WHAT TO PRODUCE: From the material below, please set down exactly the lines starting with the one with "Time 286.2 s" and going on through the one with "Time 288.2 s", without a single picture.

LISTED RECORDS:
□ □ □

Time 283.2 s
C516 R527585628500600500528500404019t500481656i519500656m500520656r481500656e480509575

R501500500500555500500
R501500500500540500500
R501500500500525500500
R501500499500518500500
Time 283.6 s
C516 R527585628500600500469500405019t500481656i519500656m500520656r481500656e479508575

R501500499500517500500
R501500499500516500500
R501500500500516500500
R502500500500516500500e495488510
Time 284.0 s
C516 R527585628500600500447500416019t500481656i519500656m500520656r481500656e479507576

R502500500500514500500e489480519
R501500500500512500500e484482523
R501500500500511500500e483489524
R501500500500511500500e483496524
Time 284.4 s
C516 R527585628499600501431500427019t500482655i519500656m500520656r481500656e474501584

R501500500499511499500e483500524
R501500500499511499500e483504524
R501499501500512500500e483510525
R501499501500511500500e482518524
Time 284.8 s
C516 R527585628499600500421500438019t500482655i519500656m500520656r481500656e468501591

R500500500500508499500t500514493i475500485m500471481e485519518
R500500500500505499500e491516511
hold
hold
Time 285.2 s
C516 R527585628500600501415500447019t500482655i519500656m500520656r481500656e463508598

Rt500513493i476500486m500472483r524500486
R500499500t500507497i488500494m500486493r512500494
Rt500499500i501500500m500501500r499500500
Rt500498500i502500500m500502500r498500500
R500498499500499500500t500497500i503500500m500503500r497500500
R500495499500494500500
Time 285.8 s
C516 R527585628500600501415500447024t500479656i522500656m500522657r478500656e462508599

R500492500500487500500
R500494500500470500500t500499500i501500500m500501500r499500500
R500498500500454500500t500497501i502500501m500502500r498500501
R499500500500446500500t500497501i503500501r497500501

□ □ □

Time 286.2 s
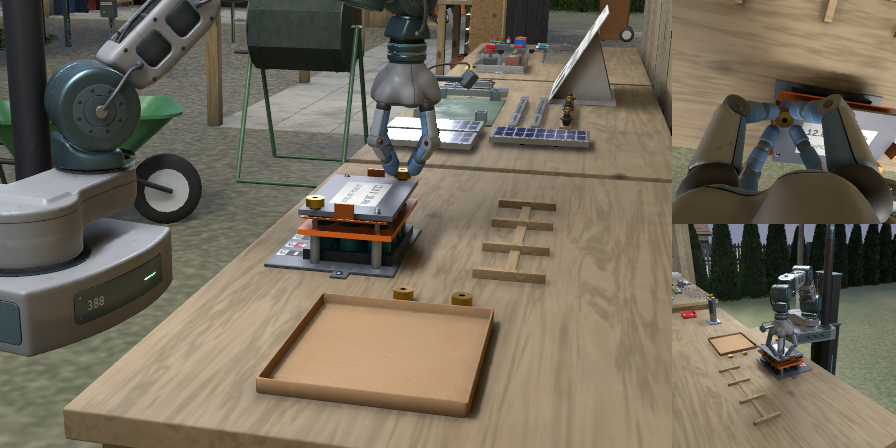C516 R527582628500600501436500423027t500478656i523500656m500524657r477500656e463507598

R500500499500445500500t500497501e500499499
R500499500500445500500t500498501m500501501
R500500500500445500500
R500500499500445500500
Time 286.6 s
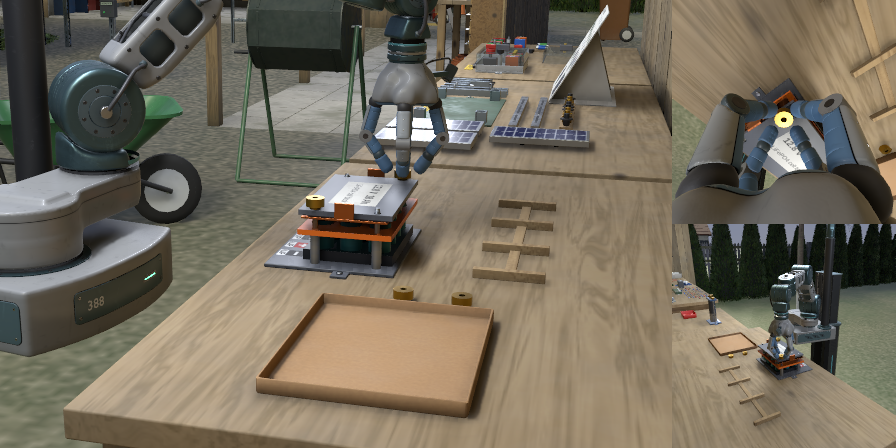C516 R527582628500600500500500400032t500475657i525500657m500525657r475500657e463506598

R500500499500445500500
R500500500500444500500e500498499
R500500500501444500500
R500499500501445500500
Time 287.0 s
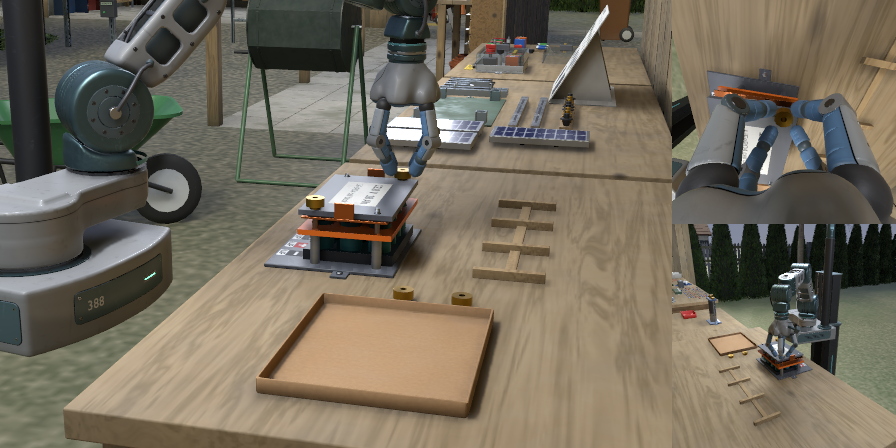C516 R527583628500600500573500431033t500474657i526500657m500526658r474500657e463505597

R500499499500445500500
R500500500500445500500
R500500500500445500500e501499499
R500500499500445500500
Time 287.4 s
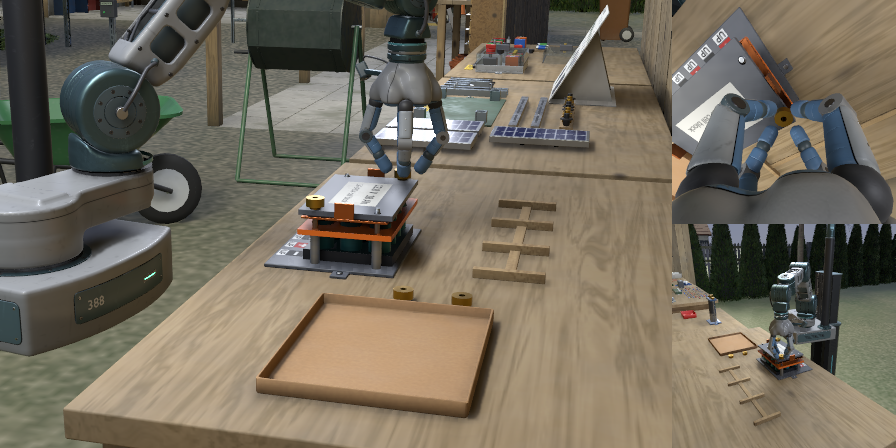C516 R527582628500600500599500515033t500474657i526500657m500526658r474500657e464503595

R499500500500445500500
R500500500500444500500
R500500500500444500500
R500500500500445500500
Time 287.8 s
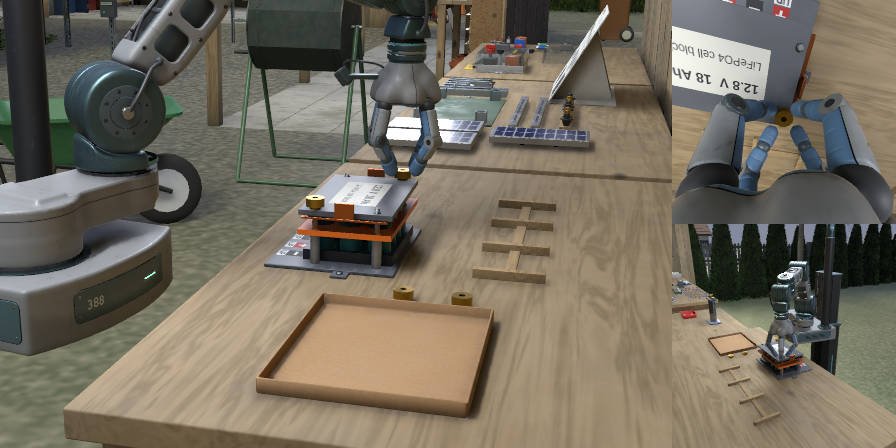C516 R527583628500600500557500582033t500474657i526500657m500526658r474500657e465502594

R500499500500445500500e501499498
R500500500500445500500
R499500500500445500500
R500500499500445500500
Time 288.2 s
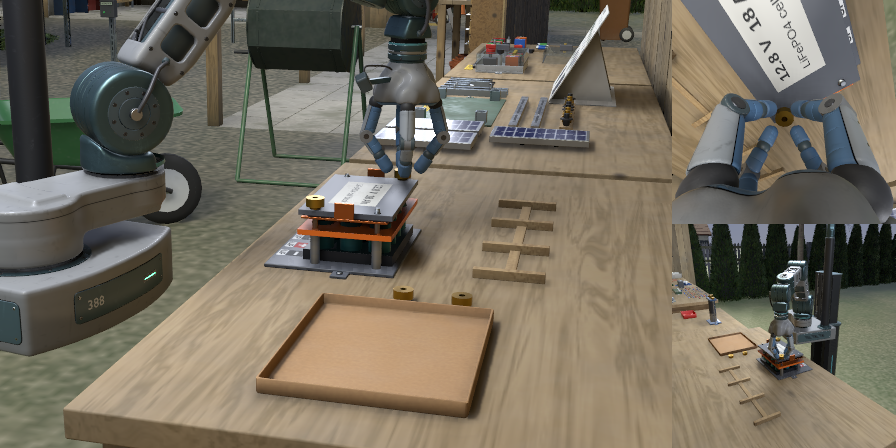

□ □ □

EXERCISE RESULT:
Time 286.2 s
C516 R527582628500600501436500423027t500478656i523500656m500524657r477500656e463507598

R500500499500445500500t500497501e500499499
R500499500500445500500t500498501m500501501
R500500500500445500500
R500500499500445500500
Time 286.6 s
C516 R527582628500600500500500400032t500475657i525500657m500525657r475500657e463506598

R500500499500445500500
R500500500500444500500e500498499
R500500500501444500500
R500499500501445500500
Time 287.0 s
C516 R527583628500600500573500431033t500474657i526500657m500526658r474500657e463505597

R500499499500445500500
R500500500500445500500
R500500500500445500500e501499499
R500500499500445500500
Time 287.4 s
C516 R527582628500600500599500515033t500474657i526500657m500526658r474500657e464503595

R499500500500445500500
R500500500500444500500
R500500500500444500500
R500500500500445500500
Time 287.8 s
C516 R527583628500600500557500582033t500474657i526500657m500526658r474500657e465502594

R500499500500445500500e501499498
R500500500500445500500
R499500500500445500500
R500500499500445500500
Time 288.2 s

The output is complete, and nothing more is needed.